Materials and methods: This study was performed in a retrospective manner. We collected data from 1994 patients who had prostate biopsy in our clinic between 1994–2006 (13 years).

Results: This group comprised 392 PCa and 995 non-PCa patients. There were 409 patients with intermediate PSA values (156 BPH, 18 BPH + prostatitis, 6 BPH + PIN, 31 PCa). In these groups, BPH, BPH with prostatitis, BPH with PIN, and PCa mean PSADs were 0.23 ± 0.075; 0.23 ± 0.05; 0.22 ± 0.05 and 0.25 ± 0.057, and for BPH, BPH with prostatitis, BPH with PIN and PCa range PSADs were 0.1501–0.5350; 0.165–0.3595; 0.15–0.32; and 0.1621–0.3983. The detection of prostate cancer in the intermediate PSA values (with PSAD ≥ 0.15), was 7.57%.

Conclusions: PSAD ≥ 0.15 may detect PCa in a small number of men with intermediate PSA values. To determine the actual value of PSA density measurement, a randomised controlled trial is warranted.

P41

Correlation of prostate dimensions from transrectal ultrasound with prostate volume in determining the shape of the prostate

Sufriadi, C.A. Mochtar

Urology Department, Faculty of Medicine, University of Indonesia, Cipto Mangunkusumo General Hospital, Jakarta, Indonesia

Introduction: It has been widely accepted that the prostate is a cone-shaped organ. In everyday practice ultrasonographic findings frequently revealed that the length of the prostate was smaller than its width. The aim of the study is to evaluate the dimensions of the prostate measured by transrectal ultrasonography and its correlation with prostate volume in determining the shape of the prostate.

Methods: A retrospective study was done on the patients who were given TRUS-guided prostate biopsy in our clinic between 1999 and 2006. Length, width and volume of the prostate was recorded. Correlation of length and width with prostate volume was calculated using Spearman's correlation test. Patients were classified according to the proportion of length against width into two groups, cone-shaped groups if the length was bigger than width and ellipsoid-shaped groups if the length was smaller than width. Correlation between the shape with the prostate volume was analysed using Mann-Whitney test and Chi-square test.

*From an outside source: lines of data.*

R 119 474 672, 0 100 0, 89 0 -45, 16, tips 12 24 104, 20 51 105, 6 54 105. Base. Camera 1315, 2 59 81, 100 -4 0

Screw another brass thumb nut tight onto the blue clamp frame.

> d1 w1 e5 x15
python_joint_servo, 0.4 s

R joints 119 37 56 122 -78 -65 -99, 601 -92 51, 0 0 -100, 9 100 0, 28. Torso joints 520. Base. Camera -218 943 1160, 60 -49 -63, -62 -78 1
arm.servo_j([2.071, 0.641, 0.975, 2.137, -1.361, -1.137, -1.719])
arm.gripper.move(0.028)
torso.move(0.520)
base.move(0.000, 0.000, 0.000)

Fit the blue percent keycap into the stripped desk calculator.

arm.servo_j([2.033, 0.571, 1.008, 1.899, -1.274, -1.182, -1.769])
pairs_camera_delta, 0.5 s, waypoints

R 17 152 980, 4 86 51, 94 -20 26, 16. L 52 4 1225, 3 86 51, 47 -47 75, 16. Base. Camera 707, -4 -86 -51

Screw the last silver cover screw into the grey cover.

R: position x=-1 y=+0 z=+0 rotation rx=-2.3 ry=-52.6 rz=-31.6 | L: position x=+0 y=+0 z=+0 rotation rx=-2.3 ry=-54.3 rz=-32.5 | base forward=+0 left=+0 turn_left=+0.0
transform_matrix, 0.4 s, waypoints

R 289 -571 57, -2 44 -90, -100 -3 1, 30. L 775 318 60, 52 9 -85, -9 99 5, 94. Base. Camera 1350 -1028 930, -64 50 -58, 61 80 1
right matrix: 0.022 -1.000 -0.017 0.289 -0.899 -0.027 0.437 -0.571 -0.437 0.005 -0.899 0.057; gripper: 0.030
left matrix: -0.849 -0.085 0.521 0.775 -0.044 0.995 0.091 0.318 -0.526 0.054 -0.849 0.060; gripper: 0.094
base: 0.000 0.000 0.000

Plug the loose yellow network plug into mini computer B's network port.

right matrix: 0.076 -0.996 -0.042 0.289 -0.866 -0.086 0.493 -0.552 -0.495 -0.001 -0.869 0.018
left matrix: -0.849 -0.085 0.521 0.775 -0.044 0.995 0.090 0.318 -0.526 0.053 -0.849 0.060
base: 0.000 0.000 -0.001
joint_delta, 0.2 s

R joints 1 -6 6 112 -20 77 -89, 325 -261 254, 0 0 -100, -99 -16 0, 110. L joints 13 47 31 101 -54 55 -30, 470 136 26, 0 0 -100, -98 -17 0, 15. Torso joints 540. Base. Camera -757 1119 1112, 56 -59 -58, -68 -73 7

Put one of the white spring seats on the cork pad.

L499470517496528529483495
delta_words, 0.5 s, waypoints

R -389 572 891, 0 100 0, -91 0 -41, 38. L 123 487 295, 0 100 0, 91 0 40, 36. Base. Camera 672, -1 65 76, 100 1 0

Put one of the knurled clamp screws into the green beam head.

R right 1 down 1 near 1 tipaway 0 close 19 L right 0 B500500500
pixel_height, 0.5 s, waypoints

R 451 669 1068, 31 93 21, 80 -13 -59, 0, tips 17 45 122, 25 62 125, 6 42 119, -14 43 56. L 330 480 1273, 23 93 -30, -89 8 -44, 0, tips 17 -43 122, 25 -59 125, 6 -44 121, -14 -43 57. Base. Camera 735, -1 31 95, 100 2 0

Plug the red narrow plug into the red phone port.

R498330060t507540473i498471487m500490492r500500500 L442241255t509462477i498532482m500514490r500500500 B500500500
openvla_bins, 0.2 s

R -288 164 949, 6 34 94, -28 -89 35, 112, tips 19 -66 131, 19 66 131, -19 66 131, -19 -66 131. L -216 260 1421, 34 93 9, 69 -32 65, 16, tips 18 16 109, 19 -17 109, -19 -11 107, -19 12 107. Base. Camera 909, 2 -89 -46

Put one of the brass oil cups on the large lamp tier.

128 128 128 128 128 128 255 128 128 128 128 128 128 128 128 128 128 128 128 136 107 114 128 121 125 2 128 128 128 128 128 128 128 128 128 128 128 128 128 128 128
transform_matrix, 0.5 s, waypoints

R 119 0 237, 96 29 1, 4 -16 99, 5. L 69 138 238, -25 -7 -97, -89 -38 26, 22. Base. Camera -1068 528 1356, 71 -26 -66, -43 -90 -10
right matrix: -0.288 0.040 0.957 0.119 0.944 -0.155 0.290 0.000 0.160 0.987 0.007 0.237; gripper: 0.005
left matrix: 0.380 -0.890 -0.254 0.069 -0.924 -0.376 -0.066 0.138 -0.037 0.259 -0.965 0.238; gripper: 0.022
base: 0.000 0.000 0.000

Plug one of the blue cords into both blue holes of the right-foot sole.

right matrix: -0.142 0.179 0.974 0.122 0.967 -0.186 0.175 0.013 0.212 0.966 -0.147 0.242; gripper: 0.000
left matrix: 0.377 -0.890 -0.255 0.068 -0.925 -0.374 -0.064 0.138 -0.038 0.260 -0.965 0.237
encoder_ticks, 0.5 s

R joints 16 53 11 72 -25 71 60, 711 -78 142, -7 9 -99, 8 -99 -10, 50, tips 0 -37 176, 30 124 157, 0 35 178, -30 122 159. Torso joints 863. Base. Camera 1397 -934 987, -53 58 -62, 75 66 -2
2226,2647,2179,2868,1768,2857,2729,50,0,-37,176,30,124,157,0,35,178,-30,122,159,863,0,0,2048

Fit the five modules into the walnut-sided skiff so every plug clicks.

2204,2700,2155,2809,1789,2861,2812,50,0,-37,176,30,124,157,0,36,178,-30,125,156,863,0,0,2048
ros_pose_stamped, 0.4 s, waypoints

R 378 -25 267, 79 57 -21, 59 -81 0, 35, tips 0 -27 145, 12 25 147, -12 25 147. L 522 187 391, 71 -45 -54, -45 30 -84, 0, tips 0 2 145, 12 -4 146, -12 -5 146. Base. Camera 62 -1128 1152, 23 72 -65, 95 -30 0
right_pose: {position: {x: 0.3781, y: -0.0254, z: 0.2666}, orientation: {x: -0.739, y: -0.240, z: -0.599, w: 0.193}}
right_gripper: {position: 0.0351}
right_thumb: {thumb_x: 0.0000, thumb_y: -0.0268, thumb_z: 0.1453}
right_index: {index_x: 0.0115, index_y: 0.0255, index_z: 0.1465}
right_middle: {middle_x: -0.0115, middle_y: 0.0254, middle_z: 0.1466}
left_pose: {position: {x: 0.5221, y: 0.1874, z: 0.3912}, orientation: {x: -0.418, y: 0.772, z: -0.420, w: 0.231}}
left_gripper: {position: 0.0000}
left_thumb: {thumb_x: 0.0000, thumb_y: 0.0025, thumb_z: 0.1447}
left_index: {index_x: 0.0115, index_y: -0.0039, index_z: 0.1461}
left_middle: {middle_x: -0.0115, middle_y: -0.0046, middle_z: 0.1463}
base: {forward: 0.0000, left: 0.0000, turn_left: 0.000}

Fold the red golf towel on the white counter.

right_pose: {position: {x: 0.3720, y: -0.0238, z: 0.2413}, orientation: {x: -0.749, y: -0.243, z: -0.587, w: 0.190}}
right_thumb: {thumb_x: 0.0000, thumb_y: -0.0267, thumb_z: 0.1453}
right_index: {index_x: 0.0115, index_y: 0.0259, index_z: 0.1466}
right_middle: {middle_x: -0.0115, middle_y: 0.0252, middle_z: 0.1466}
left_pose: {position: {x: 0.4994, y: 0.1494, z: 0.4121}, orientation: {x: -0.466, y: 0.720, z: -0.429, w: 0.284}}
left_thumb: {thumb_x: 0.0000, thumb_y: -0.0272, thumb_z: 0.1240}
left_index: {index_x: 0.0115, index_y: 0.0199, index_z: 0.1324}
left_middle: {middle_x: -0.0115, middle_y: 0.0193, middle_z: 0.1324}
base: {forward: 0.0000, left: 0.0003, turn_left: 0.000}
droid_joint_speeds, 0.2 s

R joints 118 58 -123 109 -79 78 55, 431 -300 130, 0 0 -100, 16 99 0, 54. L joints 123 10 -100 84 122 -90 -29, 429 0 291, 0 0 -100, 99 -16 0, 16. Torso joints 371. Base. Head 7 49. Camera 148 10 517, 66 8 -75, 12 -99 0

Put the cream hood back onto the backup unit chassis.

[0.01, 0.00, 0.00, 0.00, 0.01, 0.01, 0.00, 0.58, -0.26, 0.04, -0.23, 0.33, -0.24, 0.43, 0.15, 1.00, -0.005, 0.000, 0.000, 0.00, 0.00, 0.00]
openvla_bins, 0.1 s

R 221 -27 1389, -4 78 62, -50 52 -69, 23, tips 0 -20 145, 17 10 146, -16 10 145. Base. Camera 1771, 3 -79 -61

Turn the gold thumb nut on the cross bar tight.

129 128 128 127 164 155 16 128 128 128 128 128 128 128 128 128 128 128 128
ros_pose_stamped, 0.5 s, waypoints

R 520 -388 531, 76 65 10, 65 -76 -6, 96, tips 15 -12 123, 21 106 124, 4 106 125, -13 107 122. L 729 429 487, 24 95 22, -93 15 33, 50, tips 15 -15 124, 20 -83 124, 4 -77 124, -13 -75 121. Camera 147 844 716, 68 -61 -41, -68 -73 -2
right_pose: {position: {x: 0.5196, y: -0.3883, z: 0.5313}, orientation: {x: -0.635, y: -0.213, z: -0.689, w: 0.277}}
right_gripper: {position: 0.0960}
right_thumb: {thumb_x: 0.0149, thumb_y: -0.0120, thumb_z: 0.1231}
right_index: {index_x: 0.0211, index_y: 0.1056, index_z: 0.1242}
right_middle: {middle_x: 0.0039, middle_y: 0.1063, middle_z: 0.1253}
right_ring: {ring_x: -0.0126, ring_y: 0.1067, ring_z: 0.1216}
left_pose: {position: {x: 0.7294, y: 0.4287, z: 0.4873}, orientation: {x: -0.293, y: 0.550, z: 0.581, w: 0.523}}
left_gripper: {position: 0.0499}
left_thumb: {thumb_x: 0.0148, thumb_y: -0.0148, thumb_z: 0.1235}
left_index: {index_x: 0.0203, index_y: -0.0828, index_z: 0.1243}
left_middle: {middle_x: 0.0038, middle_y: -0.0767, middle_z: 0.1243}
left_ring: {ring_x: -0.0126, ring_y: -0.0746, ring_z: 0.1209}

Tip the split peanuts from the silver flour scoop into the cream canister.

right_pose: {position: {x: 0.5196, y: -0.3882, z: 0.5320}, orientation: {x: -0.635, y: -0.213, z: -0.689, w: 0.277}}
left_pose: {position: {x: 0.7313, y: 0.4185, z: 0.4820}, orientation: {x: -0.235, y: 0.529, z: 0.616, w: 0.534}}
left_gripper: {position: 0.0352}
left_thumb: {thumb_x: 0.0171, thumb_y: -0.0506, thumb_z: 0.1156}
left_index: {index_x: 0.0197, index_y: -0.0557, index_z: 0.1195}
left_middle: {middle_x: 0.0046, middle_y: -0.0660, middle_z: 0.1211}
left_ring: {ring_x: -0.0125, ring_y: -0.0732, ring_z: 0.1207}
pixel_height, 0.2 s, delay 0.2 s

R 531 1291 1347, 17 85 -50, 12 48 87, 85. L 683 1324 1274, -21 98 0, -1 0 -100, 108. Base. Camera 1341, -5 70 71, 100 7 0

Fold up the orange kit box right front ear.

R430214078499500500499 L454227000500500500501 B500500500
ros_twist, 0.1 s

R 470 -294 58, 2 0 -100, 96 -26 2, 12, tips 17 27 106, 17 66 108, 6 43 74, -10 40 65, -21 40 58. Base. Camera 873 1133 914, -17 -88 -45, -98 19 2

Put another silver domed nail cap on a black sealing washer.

Results: From 1548 patients that had transrectal biopsy of the prostate in that period, 218 patient was excluded due to incomplete data. There was strong correlation between length and width with prostate volume (p < 0.01; r = 0.79 and p < 0.01; r = 0.75). Cone- shaped prostates were found in 633 patients (52.18%) and 637 patients had ellipsoid-shaped (47.82%). Mean prostate volume in the cone-shaped prostate group was bigger than the ellipsoid-shaped group (53.32 cc ± 28.09 cc versus 49.08 ± 26.81 cc). Statistically there was significant difference of prostate volume between the cone-shaped group and ellipsoid group (p < 0.01). Using Chi-square test, a larger prostate had more chance of having a cone-shape than a smaller prostate (OR 1.5; p < 0.01).

Conclusion: In our study, prostate shape correlated with prostate volume. A larger prostate volume tended to have cone-shaped form.